Tuesday, December 11, 2007

Creationism? No....Pastafarianism!

In a recent op-ed piece in the NY Times, the Texas Education Industry became the next state to take a step towards the teaching of creationism (God created everything, scientists are wrong) in schools. Christine Corner, the state's top science education expert, was fired from her job after forwarding an email to her colleagues about a pro-evolution group having a forum on the matter. Now in difficult times like these, it is time that we see the light. The light being shown from his noodly appendage. No...I'm not talking about god, but I am speaking about the Flying Spaghetti Monster (FSM for short).
Many of you may be asking yourselves what the Flying Spaghetti Monster is.
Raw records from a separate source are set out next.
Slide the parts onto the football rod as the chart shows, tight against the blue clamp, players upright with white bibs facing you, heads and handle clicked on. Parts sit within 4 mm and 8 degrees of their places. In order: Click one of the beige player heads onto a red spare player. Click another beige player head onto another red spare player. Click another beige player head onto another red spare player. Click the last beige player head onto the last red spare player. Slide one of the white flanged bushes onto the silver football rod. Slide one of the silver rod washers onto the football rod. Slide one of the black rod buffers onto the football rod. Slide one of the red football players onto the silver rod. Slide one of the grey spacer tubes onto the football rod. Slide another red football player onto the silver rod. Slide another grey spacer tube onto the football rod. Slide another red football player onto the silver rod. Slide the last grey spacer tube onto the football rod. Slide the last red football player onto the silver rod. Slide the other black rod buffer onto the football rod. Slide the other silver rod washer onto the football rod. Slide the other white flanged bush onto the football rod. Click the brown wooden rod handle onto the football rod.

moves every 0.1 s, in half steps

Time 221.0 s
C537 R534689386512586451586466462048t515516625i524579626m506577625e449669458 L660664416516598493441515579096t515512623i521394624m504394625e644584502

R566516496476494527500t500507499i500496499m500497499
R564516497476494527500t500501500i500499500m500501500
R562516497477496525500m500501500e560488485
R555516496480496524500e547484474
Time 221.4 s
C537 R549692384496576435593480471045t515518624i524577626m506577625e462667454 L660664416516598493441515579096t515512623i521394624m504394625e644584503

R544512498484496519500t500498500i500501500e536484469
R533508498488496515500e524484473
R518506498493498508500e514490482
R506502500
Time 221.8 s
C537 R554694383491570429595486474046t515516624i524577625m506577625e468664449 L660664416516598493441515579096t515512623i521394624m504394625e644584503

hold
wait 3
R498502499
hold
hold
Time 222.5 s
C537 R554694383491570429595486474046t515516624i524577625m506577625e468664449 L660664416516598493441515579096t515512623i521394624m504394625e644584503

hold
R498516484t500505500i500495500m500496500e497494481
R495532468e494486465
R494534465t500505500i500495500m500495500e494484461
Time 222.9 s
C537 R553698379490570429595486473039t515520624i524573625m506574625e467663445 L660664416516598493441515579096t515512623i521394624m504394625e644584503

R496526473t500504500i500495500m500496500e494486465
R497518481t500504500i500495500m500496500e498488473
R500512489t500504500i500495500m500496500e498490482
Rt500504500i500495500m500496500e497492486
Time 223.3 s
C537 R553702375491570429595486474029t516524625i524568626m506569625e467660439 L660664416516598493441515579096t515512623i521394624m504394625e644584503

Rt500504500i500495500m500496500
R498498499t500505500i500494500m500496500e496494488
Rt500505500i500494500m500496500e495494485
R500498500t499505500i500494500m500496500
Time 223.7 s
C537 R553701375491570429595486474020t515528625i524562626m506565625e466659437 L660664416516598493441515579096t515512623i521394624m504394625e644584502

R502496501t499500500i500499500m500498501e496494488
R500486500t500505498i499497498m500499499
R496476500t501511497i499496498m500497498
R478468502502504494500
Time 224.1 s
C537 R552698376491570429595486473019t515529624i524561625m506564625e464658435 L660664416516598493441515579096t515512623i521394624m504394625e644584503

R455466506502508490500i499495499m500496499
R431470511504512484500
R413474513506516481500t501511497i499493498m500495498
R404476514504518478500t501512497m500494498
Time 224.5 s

Well it's quite simple really, the FSM is the god for the up and coming religion of Pastafarianism. This FSM planted evidence for evolution all throughout the world just to simply test the faiths of his followers soon after he created the world. As for the other sciences, there is no such thing as gravity, but just his noodly appendages pushing down on all of us to keep us placed on his planet. Also, when you go to heaven, you will see that it strictly contains beer volcanoes and a stripper factory.
Now in truth, the Flying Spaghetti Monster is not real, and to be completely blunt, neither is creationism. Both are made up, the only difference is that while creationism was made up as a response to evolution, Pastafarianism was made up as a response to the Kansas school board deciding to teach creationism in its science curriculum. The book's author, Bobby Henderson, wrote it as a satire to the absurdity of creationism saying to the school board in a Colbert-esque fashion, that I think we can all look forward to the time when these three theories are given equal time in our science classrooms across the country, and eventually the world; One third time for Intelligent Design, one third time for Flying Spaghetti Monsterism, and one third time for logical conjecture based on overwhelming observable evidence. Just because one is believe by more people in higher positions, does that really make it any more true?